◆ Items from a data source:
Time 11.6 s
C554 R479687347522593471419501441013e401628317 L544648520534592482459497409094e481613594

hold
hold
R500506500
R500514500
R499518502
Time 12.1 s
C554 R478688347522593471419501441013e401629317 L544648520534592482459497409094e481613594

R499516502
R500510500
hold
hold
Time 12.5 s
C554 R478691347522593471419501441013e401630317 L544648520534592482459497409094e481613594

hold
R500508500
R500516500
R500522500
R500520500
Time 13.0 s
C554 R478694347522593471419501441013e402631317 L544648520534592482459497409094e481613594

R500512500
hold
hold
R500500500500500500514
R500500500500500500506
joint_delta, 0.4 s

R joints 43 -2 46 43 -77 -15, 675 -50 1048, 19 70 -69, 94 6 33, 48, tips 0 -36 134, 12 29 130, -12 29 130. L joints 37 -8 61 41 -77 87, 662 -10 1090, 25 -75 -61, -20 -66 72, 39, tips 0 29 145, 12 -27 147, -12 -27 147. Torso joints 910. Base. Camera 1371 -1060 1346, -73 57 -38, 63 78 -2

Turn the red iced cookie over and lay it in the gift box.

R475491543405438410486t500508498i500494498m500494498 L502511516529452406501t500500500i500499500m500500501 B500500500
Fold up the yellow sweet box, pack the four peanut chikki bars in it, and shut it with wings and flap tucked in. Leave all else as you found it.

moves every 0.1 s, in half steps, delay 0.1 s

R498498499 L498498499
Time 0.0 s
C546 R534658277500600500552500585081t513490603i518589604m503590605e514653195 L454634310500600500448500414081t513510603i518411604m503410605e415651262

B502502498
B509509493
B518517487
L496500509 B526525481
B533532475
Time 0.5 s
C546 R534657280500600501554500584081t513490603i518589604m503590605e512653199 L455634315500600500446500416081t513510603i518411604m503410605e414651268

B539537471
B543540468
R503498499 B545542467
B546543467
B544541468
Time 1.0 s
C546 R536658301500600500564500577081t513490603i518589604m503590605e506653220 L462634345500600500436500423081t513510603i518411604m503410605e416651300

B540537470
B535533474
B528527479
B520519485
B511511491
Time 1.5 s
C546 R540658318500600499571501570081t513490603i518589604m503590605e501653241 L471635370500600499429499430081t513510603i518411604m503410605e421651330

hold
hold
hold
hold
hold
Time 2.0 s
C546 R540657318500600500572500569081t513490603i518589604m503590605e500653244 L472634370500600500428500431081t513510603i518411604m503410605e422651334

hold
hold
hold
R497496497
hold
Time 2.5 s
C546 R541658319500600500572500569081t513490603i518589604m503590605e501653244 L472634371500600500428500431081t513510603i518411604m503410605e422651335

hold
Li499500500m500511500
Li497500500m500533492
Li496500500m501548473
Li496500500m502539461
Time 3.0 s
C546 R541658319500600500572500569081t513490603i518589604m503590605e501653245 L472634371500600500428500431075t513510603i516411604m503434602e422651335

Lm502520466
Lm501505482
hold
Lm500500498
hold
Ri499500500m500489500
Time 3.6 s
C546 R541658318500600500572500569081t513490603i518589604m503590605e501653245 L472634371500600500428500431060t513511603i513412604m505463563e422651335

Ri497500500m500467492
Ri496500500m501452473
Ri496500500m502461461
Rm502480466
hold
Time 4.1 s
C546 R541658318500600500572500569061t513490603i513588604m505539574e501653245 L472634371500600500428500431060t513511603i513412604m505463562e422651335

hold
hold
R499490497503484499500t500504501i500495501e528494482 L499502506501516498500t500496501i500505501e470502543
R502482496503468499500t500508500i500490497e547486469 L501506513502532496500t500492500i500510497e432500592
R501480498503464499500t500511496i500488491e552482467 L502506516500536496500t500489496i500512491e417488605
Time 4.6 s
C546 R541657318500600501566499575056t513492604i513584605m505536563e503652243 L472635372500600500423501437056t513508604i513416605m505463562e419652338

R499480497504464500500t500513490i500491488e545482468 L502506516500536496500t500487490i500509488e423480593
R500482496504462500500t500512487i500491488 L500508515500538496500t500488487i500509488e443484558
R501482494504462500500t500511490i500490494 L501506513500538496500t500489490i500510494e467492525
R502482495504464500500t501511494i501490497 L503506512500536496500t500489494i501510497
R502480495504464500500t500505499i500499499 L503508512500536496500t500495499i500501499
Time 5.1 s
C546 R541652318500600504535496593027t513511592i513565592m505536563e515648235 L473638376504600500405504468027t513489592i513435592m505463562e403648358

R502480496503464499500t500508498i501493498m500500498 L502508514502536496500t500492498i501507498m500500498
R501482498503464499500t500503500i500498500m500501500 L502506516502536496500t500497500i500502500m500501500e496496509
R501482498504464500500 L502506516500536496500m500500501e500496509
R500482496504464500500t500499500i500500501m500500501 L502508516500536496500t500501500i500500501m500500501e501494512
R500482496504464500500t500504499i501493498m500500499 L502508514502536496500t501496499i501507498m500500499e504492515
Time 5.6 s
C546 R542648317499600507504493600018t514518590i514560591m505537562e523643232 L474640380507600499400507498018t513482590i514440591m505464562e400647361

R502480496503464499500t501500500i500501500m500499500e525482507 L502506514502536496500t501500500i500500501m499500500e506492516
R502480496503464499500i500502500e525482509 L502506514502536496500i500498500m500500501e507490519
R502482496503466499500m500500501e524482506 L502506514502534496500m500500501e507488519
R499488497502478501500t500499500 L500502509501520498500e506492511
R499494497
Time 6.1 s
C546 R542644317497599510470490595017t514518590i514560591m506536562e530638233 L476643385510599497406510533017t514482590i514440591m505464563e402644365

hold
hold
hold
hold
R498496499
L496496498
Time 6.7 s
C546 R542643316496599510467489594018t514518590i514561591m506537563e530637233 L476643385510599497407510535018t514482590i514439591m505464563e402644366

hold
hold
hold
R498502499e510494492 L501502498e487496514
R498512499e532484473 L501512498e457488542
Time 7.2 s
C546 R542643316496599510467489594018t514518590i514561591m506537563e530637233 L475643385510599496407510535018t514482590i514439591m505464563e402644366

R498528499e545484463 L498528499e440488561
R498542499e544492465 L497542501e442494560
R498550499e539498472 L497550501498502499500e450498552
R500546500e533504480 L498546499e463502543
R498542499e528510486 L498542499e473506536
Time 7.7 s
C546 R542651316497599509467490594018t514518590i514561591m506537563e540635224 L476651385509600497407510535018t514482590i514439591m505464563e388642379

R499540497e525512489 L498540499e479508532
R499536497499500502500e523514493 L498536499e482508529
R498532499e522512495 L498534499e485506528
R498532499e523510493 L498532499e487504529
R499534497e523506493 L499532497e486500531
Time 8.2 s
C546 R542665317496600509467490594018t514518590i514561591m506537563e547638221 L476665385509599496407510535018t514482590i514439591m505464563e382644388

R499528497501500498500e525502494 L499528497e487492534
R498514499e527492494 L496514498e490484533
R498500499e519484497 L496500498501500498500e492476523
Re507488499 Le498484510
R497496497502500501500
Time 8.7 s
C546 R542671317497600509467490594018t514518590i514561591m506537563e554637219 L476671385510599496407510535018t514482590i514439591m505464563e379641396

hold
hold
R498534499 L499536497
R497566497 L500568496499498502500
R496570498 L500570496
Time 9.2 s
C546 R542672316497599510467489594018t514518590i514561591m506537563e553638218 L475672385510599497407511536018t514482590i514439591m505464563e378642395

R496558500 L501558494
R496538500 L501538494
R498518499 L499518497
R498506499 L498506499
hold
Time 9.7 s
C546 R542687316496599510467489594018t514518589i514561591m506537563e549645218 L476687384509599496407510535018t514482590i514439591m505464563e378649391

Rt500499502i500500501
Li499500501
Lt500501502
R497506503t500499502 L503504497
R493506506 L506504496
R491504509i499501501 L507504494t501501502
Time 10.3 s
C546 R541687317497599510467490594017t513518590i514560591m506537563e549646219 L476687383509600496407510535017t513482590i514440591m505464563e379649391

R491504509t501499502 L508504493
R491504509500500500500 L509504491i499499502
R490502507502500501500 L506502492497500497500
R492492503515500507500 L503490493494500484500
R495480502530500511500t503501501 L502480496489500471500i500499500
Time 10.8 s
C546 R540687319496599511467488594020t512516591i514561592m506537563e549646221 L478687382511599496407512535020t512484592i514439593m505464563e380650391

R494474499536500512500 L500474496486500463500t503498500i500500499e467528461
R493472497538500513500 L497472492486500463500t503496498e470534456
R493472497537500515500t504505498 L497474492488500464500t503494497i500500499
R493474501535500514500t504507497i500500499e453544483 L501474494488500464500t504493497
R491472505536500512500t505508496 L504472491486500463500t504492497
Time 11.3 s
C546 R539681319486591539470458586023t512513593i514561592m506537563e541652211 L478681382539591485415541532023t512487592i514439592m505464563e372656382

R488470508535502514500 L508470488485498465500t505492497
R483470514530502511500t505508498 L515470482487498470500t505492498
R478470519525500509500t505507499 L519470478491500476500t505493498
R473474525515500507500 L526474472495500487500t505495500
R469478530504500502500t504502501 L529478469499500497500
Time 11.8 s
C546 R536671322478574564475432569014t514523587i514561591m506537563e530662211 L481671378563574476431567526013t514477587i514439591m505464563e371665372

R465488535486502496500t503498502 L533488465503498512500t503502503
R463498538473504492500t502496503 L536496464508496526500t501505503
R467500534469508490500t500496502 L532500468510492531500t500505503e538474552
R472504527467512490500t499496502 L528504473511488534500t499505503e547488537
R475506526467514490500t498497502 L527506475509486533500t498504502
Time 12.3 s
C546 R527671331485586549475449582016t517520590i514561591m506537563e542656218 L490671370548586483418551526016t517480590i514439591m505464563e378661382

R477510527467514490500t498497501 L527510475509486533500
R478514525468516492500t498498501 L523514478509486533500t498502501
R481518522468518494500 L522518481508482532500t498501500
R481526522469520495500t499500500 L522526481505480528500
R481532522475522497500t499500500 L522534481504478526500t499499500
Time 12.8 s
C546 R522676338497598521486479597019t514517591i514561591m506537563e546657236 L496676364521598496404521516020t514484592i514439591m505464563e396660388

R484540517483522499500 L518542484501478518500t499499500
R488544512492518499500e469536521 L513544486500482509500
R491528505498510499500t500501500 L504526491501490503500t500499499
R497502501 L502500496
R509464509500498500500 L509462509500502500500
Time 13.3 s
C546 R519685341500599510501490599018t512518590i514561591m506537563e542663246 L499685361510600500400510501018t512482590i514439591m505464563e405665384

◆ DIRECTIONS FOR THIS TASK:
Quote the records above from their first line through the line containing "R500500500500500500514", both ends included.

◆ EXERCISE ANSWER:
Time 11.6 s
C554 R479687347522593471419501441013e401628317 L544648520534592482459497409094e481613594

hold
hold
R500506500
R500514500
R499518502
Time 12.1 s
C554 R478688347522593471419501441013e401629317 L544648520534592482459497409094e481613594

R499516502
R500510500
hold
hold
Time 12.5 s
C554 R478691347522593471419501441013e401630317 L544648520534592482459497409094e481613594

hold
R500508500
R500516500
R500522500
R500520500
Time 13.0 s
C554 R478694347522593471419501441013e402631317 L544648520534592482459497409094e481613594

R500512500
hold
hold
R500500500500500500514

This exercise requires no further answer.